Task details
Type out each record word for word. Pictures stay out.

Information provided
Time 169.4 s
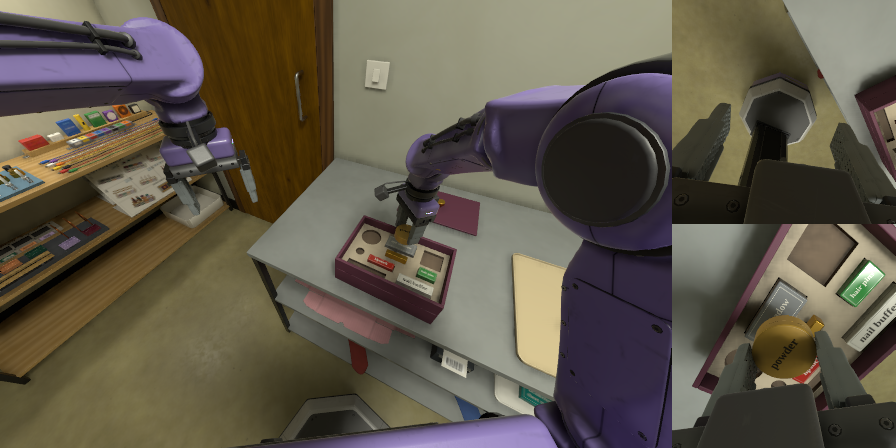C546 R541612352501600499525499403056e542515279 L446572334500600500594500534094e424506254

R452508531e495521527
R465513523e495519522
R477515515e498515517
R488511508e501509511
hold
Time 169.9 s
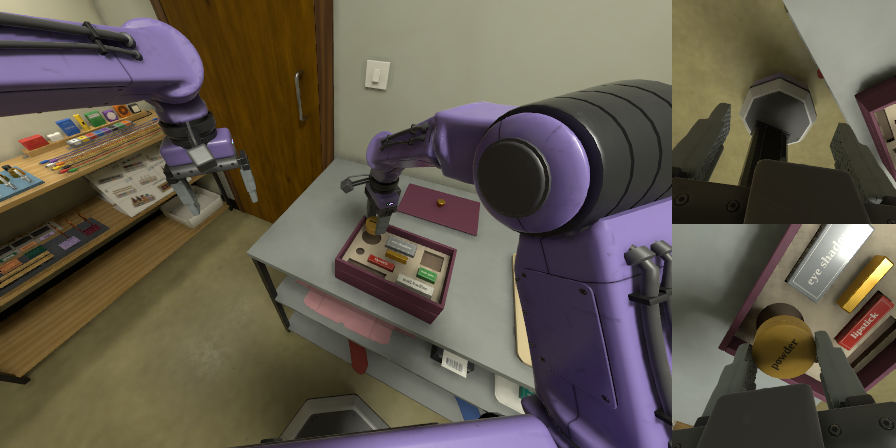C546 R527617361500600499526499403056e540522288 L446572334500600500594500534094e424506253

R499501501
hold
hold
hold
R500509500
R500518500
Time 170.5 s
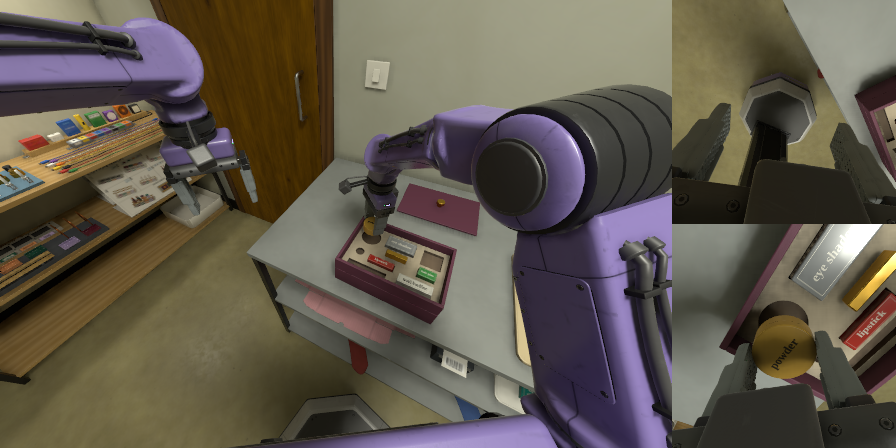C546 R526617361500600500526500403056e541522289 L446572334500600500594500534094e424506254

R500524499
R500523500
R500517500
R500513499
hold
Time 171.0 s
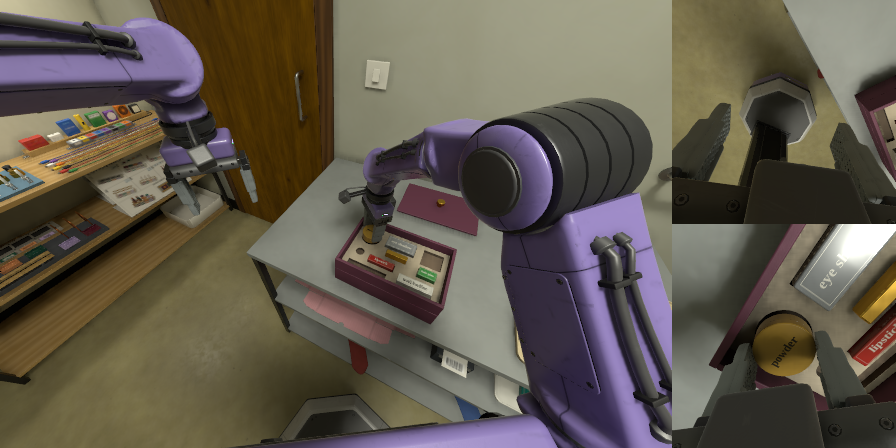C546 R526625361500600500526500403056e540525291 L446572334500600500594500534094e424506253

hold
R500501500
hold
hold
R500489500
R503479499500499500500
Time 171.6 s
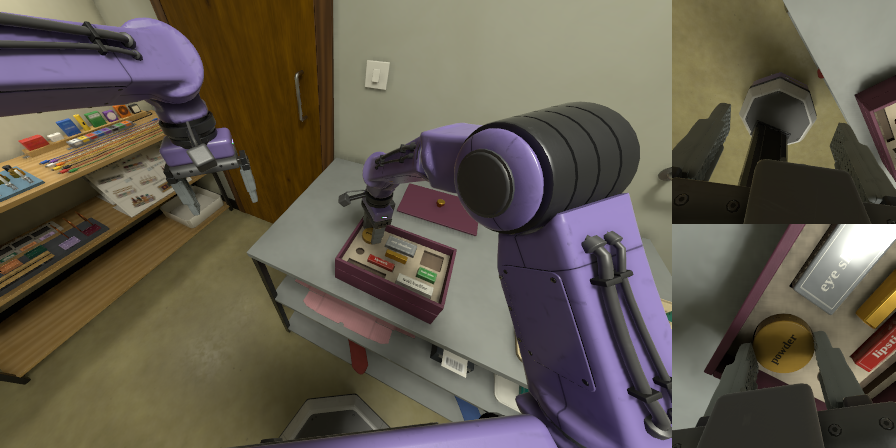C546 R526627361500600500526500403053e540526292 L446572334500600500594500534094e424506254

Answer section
Time 169.4 s
C546 R541612352501600499525499403056e542515279 L446572334500600500594500534094e424506254

R452508531e495521527
R465513523e495519522
R477515515e498515517
R488511508e501509511
hold
Time 169.9 s
C546 R527617361500600499526499403056e540522288 L446572334500600500594500534094e424506253

R499501501
hold
hold
hold
R500509500
R500518500
Time 170.5 s
C546 R526617361500600500526500403056e541522289 L446572334500600500594500534094e424506254

R500524499
R500523500
R500517500
R500513499
hold
Time 171.0 s
C546 R526625361500600500526500403056e540525291 L446572334500600500594500534094e424506253

hold
R500501500
hold
hold
R500489500
R503479499500499500500
Time 171.6 s
C546 R526627361500600500526500403053e540526292 L446572334500600500594500534094e424506254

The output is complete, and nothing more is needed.